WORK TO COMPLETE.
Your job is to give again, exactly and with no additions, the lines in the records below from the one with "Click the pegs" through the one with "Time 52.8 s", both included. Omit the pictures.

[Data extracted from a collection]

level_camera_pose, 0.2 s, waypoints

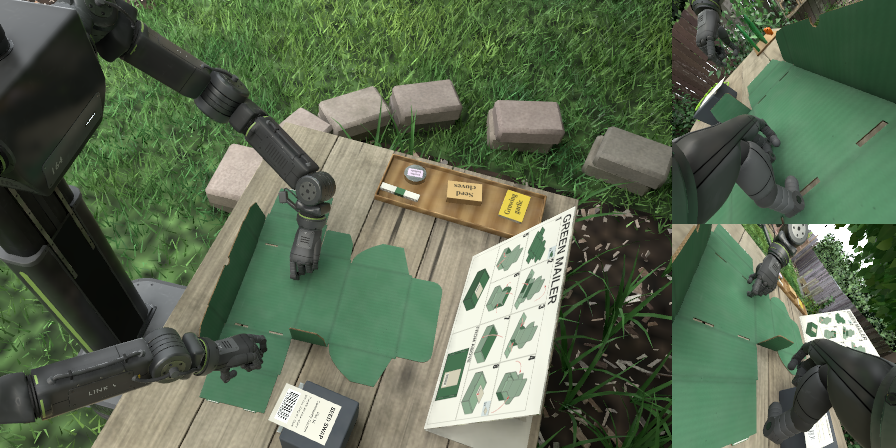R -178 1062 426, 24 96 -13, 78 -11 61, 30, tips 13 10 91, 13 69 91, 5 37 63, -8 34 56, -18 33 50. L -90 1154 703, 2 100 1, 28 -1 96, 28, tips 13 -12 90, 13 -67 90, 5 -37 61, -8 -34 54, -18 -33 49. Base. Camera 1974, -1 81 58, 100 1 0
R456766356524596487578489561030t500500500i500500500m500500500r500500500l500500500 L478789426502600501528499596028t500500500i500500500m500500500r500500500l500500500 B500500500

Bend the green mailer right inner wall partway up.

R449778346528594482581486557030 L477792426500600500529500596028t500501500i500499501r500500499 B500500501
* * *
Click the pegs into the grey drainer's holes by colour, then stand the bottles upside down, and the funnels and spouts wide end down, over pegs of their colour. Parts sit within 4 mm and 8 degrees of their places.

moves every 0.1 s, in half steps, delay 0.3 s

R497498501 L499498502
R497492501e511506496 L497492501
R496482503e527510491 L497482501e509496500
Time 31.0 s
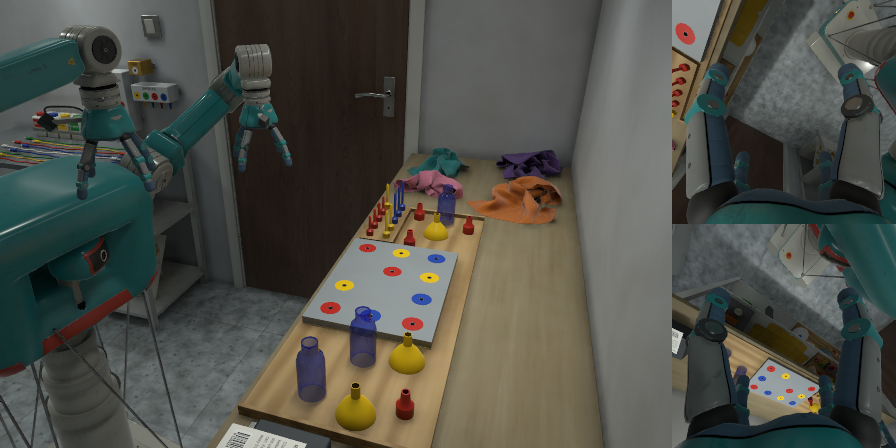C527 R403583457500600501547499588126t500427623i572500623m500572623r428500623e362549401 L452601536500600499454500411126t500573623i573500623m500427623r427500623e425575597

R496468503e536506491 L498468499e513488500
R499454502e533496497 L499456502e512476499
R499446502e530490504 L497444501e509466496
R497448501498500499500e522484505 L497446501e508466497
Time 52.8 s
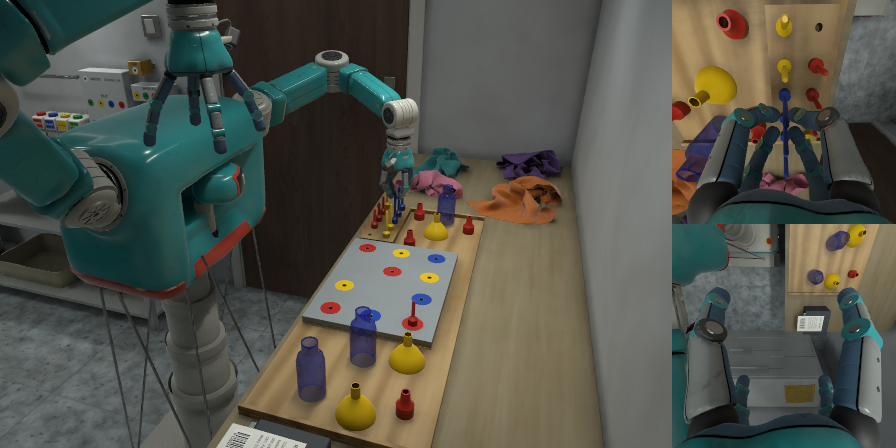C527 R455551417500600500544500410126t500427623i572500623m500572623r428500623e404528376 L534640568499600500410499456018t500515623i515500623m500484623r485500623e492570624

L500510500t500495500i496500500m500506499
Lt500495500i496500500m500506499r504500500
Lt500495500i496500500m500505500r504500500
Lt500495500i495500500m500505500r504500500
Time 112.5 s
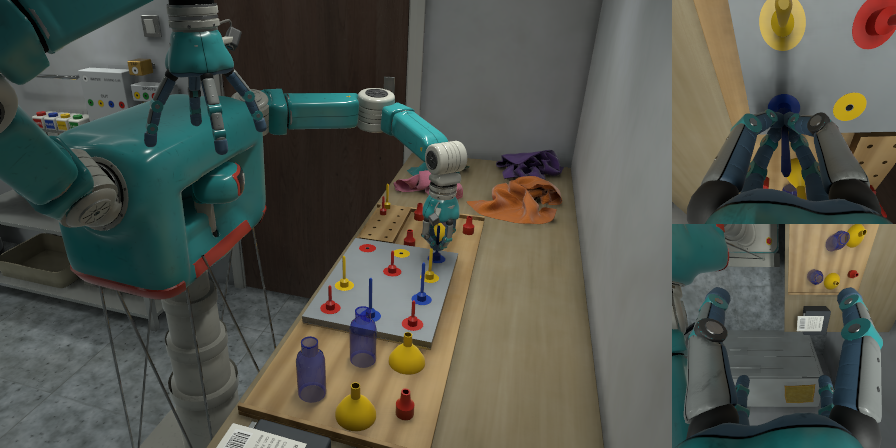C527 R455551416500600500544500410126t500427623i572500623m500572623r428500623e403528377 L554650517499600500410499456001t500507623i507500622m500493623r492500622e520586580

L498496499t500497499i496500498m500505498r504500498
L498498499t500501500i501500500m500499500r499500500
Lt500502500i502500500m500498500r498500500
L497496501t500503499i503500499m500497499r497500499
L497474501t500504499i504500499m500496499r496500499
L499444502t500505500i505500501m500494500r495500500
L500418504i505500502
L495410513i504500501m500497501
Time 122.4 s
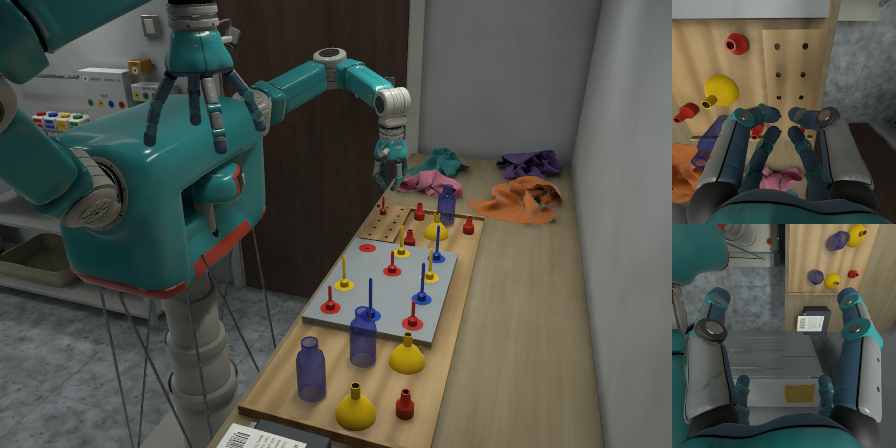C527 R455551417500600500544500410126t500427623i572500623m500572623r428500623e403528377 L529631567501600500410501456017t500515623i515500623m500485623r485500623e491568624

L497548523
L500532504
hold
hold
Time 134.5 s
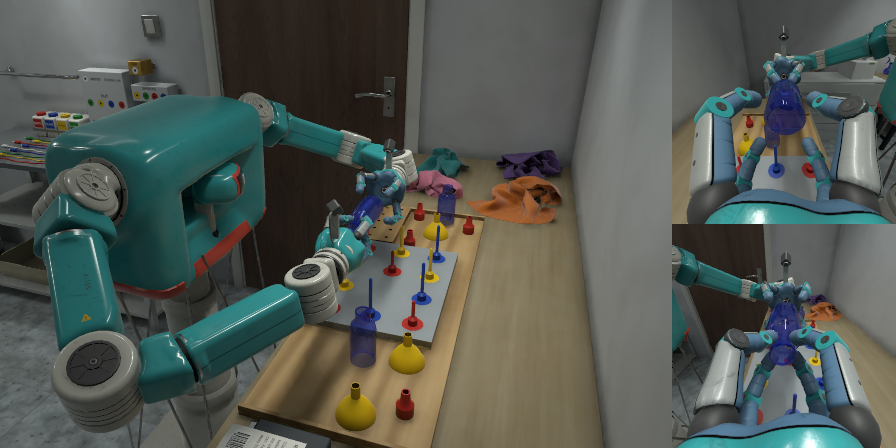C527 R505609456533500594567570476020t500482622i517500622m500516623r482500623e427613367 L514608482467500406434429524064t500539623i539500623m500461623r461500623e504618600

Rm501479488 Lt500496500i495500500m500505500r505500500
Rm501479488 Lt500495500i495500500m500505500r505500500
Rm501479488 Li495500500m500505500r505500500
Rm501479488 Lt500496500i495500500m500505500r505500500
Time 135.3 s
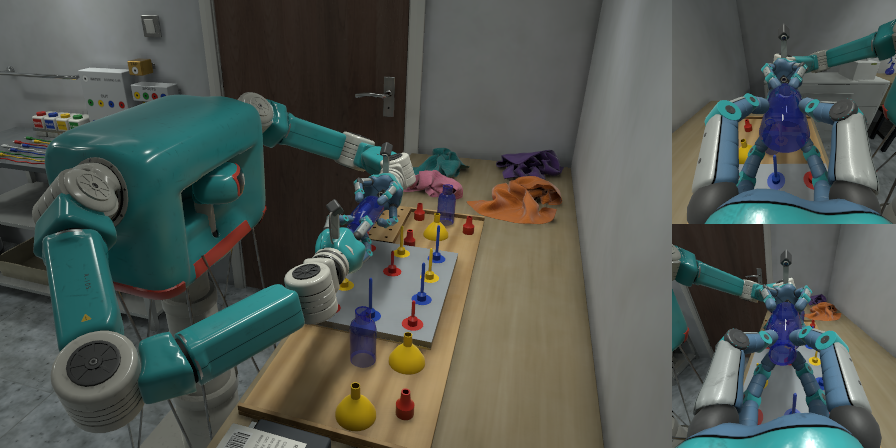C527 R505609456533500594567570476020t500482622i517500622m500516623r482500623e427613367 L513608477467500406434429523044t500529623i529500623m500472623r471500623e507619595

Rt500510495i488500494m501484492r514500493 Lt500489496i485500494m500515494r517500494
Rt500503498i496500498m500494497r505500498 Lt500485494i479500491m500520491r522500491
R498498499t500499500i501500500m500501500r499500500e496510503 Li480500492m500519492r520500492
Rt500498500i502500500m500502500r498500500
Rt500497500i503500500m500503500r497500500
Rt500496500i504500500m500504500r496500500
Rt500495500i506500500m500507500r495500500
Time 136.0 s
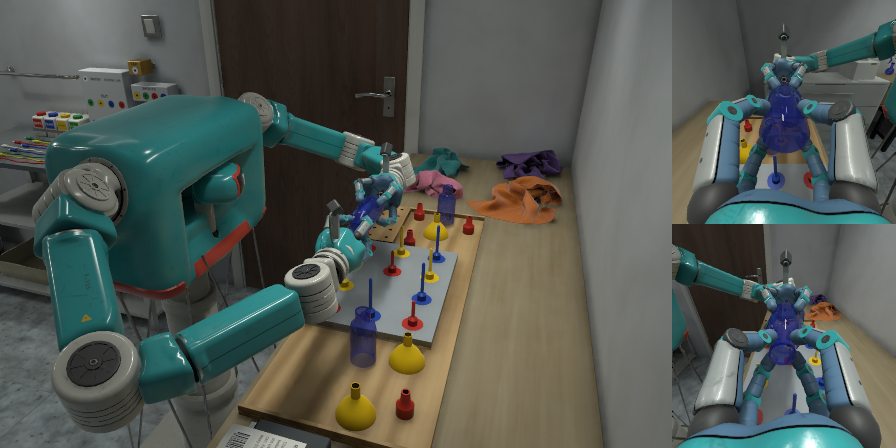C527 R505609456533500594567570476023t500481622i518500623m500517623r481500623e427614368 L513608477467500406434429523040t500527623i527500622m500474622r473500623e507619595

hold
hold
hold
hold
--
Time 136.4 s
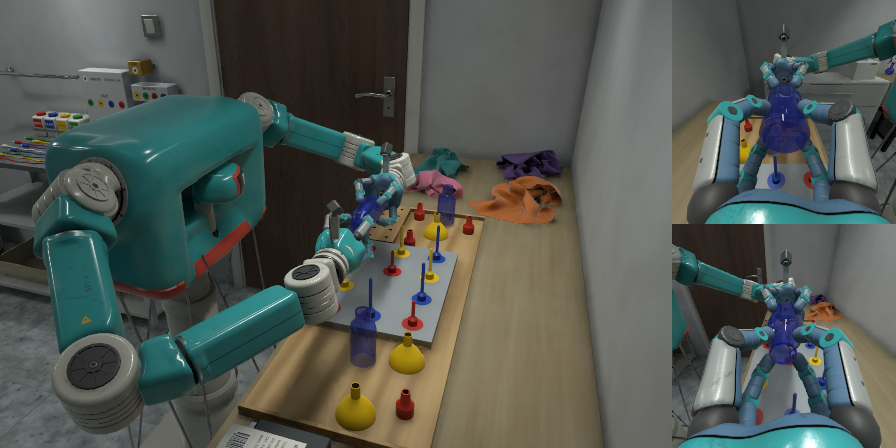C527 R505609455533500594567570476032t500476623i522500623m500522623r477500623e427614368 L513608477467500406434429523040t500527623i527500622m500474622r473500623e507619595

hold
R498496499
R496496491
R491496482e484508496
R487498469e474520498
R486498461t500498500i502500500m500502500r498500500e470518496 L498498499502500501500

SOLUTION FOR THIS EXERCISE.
Click the pegs into the grey drainer's holes by colour, then stand the bottles upside down, and the funnels and spouts wide end down, over pegs of their colour. Parts sit within 4 mm and 8 degrees of their places.

moves every 0.1 s, in half steps, delay 0.3 s

R497498501 L499498502
R497492501e511506496 L497492501
R496482503e527510491 L497482501e509496500
Time 31.0 s
C527 R403583457500600501547499588126t500427623i572500623m500572623r428500623e362549401 L452601536500600499454500411126t500573623i573500623m500427623r427500623e425575597

R496468503e536506491 L498468499e513488500
R499454502e533496497 L499456502e512476499
R499446502e530490504 L497444501e509466496
R497448501498500499500e522484505 L497446501e508466497
Time 52.8 s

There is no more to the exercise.